El Estado existe para ejercer la violencia legítima. Si este ejercicio cesa, si el Estado se vuelve ineficiente en la aplicación del Derecho, la democracia colapsa y se produce un escenario de anarquía. En el Perú este hecho ha sido reiterativo. El Estado peruano no responde a las necesidades básicas de la población. Desbordado por su propia regulación, arrastrado por sus taras fundacionales y lastrado por la ausencia de una clase dirigente capaz y comprometida, el Estado peruano navega entre Escila y Caribdis, entre la corrupción y la anomia, entre la híper burocratización y la ausencia de planes estratégicos y realistas.

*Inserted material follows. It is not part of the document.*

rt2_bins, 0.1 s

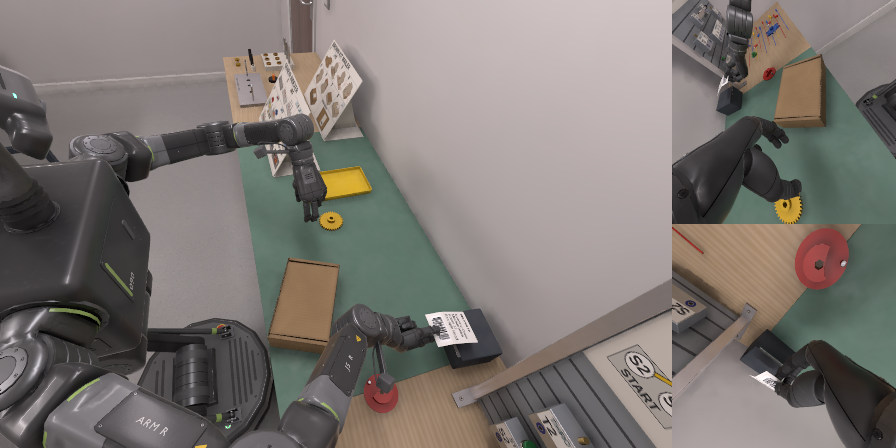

¿Por qué nos ha sucedido esto? ¿Por qué allí dónde debe ejercerse la violencia legítima para proteger a los mineros, a la población, a la sociedad y al bien común se impone, por el contrario, la voluntad personal de los carteles y de los grupos de poder? Esto sucede, entre otras razones, por una falla de origen esencial: hemos privilegiado el calco y la copia, no nos hemos tomado el tiempo de pensar qué funciona y qué no funciona en el Perú. Ciertamente, los modelos y las buenas prácticas son similares en todas partes, pero es necesaria una labor de criba, un mínimo de sentido común al aplicar modelos creados para otras realidades. Creo, sinceramente, que aquí hay un punto esencial. Se trata, en verdad, del principio de realidad. De su aplicación correcta, eficiente. La realidad peruana debe ser examinada y en esta labor de introspección hemos de ser serios incluso si nos duele. Mejor aún, tenemos que hurgar en el Estado hasta que duela, para extirpar los tumores y regenerar todo lo que tenga que regenerarse.
El Estado que ejerce la violencia legítima es el Estado que sigue el principio de realidad. Un instrumento del cambio es el Estado que se hace respetar. Esto no lo podemos olvidar.